21. In the present case, as noted hereinabove, the appellant has been convicted for the offences punishable under Section 308/324 of the IPC, for causing injuries to PW-2 and PW-3 by a screw driver. The testimonies of PW-2 and PW- 3 are inherently full of contradictions with respect to presence of other persons alongwith them at the spot. It is also pertinent to note that it is highly improbable that the appellant who had no animosity with PW-2 and PW-3, without any quarrel, would come and simply attack them with a screw driver for performing a pooja, as alleged by them. On the other hand, the defence put forth by the appellant on the test of preponderance of probabilities inspires confidence.

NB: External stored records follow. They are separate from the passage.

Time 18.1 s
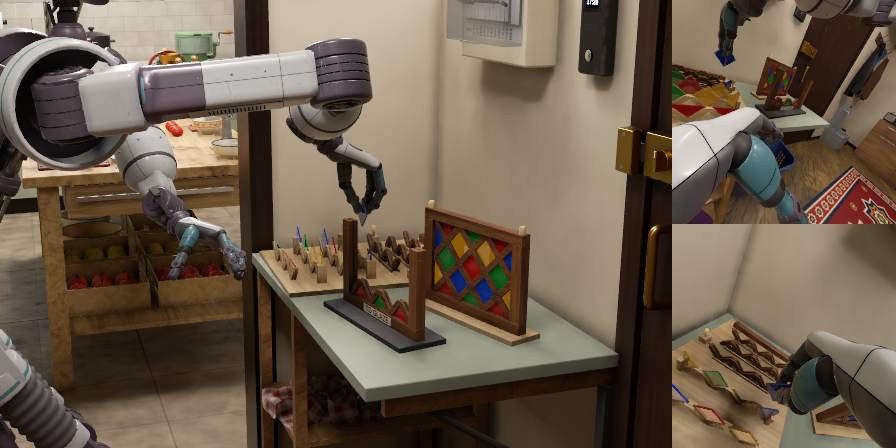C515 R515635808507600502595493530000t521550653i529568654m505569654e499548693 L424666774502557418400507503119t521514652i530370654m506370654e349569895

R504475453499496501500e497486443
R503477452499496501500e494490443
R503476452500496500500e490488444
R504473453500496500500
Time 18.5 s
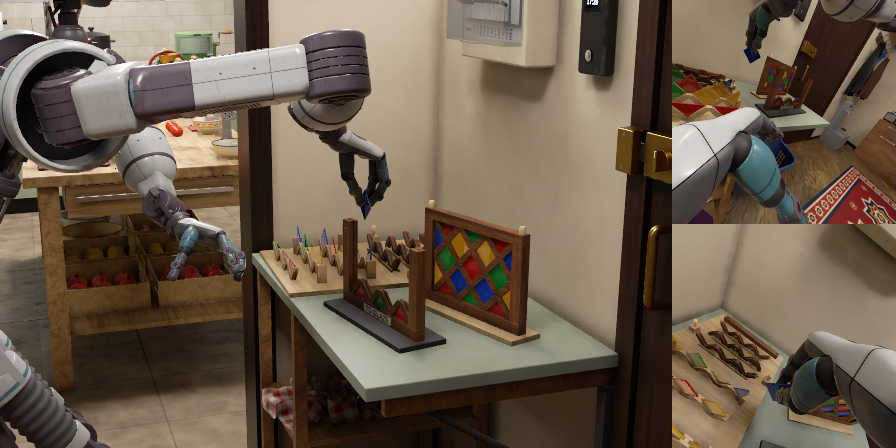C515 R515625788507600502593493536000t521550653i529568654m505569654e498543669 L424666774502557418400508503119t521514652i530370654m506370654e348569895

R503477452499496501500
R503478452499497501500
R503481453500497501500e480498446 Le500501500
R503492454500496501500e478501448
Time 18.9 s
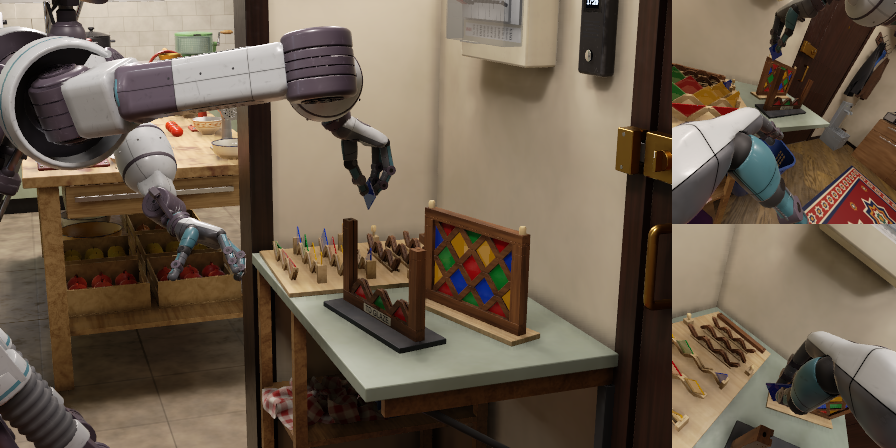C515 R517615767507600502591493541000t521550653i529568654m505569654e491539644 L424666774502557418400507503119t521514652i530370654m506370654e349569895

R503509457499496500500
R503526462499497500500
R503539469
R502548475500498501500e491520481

22. The investigation conducted in the present FIR was not fair. The explanation by the IO/PW-10 as to why the persons, who were, admittedly, present at the spot were not examined is contrary to facts of the case.

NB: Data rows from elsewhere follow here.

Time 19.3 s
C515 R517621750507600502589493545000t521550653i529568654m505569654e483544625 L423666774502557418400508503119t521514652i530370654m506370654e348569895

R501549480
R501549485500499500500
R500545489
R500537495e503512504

23. Similarly, the MLCs of the appellant and his father were not placed on record and, in fact, IO/PW-10 goes to the extent of denying the same despite they being part of the police file and subsequently, brought on record from the concerned hospital authorities. It has further come on record that the appellant had informed the police about the said incident at the first instance.

24. In view of the aforesaid circumstances and evidence discussed hereinabove, this Court is of the opinion that the prosecution case against the appellant has not been proved beyond reasonable doubt.

25. Accordingly, the appeal is allowed, the judgment of conviction dated 21.07.2003 and order on sentence dated 22.07.2003 qua the appellant are set aside.

26. The appellant is acquitted for the offences punishable under Sections 308/324 of the IPC.

27. Bail bonds stand discharged.

28. The appeal stands disposed of accordingly.

29. Pending applications, if any, also stands disposed of accordingly.

30. Copy of the judgment be sent to the concerned Jail Superintendent for necessary information and compliance.

31. Judgment be uploaded on the website of this Court forthwith.